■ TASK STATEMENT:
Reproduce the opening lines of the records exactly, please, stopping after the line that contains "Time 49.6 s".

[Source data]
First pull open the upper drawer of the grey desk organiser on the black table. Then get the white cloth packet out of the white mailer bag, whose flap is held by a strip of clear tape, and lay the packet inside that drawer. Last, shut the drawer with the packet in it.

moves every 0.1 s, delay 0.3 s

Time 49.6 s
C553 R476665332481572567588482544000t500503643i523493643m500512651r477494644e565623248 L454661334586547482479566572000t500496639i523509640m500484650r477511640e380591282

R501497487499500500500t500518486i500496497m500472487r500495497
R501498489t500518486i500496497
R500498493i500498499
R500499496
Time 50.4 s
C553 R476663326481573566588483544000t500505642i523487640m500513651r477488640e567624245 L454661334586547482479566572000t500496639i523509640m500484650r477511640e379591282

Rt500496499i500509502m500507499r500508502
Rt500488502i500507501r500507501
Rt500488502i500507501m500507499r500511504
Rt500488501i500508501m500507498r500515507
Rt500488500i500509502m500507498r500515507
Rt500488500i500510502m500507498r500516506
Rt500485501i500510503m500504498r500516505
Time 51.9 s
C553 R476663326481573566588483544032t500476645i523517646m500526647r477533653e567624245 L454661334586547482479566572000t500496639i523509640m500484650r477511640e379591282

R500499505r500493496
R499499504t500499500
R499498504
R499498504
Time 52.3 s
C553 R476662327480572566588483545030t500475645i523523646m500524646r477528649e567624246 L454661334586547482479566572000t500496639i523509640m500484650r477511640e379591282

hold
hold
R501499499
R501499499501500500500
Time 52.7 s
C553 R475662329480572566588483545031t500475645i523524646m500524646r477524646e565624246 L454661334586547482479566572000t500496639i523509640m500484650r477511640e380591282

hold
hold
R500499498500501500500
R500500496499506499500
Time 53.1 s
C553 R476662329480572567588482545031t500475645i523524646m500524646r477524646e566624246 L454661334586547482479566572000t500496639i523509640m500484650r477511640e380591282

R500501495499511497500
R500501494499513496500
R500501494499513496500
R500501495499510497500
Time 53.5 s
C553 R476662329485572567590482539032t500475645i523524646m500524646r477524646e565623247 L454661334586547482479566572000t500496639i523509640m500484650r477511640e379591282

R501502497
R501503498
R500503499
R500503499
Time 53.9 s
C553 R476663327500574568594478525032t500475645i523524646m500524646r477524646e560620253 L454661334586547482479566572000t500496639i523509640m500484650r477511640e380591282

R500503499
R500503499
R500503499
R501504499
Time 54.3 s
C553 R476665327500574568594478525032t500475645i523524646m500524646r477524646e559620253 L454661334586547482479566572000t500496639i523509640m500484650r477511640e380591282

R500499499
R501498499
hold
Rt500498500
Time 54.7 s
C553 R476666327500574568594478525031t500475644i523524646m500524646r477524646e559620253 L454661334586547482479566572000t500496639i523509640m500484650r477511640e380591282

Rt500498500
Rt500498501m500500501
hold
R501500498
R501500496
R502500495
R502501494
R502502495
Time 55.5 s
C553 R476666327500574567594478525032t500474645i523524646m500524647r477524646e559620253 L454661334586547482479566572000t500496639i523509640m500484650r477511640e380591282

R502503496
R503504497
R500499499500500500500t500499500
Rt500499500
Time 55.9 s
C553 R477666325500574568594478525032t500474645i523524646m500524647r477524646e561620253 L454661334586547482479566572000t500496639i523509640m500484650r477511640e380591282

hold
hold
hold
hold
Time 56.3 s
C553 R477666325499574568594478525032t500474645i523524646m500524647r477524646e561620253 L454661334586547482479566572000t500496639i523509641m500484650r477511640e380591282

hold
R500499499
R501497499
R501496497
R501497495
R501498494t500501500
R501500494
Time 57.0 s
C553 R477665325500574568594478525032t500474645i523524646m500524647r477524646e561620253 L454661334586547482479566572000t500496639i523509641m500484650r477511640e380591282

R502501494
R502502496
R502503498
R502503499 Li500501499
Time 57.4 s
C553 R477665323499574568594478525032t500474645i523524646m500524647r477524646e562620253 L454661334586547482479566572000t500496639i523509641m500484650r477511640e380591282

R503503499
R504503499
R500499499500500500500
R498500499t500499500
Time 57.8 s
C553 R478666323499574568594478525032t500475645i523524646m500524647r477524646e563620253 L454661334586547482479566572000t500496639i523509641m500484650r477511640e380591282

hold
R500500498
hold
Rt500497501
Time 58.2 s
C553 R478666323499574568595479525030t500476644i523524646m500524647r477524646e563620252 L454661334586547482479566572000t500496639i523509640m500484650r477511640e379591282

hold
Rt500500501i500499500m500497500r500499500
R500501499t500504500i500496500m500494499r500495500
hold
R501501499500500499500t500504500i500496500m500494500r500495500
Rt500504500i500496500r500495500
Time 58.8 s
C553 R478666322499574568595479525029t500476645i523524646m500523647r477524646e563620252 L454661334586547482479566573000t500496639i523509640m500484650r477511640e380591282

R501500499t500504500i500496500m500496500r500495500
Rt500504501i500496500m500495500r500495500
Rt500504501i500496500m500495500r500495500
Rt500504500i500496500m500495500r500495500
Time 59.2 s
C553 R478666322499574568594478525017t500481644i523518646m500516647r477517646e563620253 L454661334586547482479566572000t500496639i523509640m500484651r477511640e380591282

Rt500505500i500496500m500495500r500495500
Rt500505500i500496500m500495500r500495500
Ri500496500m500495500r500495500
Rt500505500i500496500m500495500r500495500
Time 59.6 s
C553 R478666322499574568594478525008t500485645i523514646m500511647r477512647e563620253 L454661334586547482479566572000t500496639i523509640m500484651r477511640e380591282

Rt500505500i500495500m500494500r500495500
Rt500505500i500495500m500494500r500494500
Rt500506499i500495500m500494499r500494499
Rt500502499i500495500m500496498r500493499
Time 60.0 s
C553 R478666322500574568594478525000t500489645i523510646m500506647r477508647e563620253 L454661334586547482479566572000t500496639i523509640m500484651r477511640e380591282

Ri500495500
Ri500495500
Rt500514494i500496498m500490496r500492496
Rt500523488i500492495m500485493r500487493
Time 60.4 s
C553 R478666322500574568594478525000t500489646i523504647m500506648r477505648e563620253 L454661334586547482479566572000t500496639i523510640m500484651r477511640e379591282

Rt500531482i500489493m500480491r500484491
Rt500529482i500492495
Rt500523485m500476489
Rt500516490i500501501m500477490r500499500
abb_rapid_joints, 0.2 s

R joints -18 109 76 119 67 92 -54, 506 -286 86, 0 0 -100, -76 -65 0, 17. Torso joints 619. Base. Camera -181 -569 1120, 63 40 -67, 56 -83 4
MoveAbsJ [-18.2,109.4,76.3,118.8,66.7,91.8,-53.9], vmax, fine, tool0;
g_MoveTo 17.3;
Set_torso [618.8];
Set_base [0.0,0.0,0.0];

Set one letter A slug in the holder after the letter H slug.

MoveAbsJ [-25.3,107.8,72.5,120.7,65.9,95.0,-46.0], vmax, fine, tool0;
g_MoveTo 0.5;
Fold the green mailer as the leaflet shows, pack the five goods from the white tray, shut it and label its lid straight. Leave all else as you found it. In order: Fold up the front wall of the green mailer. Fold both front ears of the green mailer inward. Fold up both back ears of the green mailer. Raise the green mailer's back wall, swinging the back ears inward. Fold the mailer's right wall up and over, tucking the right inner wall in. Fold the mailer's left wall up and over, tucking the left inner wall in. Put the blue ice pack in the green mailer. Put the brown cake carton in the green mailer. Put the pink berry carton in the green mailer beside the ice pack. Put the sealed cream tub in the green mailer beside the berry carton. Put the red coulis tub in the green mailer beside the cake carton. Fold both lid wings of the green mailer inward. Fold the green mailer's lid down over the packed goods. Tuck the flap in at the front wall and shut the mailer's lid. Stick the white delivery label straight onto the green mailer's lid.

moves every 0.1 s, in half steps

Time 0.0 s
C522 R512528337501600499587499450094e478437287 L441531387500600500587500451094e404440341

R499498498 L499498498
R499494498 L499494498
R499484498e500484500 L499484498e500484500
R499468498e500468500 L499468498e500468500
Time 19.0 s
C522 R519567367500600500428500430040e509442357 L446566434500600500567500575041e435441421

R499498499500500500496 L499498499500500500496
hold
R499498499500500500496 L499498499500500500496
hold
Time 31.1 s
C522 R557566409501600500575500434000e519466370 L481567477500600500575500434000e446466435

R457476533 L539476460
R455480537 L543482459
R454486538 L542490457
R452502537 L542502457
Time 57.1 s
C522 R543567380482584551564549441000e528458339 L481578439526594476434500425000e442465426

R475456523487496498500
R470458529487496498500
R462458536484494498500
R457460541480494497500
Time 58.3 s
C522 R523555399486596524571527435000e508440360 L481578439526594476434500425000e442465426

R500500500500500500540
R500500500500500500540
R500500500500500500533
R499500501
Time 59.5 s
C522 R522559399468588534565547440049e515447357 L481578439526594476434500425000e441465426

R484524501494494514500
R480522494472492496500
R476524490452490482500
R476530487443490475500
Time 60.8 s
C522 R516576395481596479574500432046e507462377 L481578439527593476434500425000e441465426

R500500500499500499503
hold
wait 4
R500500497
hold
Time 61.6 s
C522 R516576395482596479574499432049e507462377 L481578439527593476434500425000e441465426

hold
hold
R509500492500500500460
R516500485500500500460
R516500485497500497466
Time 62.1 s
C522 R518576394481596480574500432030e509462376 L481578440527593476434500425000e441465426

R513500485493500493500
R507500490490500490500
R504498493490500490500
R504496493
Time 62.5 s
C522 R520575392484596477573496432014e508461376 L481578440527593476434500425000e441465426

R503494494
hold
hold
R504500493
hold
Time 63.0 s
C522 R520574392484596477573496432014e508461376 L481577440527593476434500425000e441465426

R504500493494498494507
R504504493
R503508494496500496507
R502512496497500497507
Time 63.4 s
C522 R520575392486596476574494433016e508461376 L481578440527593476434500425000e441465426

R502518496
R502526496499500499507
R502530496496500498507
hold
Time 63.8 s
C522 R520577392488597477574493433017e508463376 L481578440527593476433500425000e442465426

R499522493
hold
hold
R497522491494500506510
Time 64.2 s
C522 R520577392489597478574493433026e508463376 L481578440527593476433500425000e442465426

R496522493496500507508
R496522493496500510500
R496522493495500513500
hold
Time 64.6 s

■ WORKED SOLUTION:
First pull open the upper drawer of the grey desk organiser on the black table. Then get the white cloth packet out of the white mailer bag, whose flap is held by a strip of clear tape, and lay the packet inside that drawer. Last, shut the drawer with the packet in it.

moves every 0.1 s, delay 0.3 s

Time 49.6 s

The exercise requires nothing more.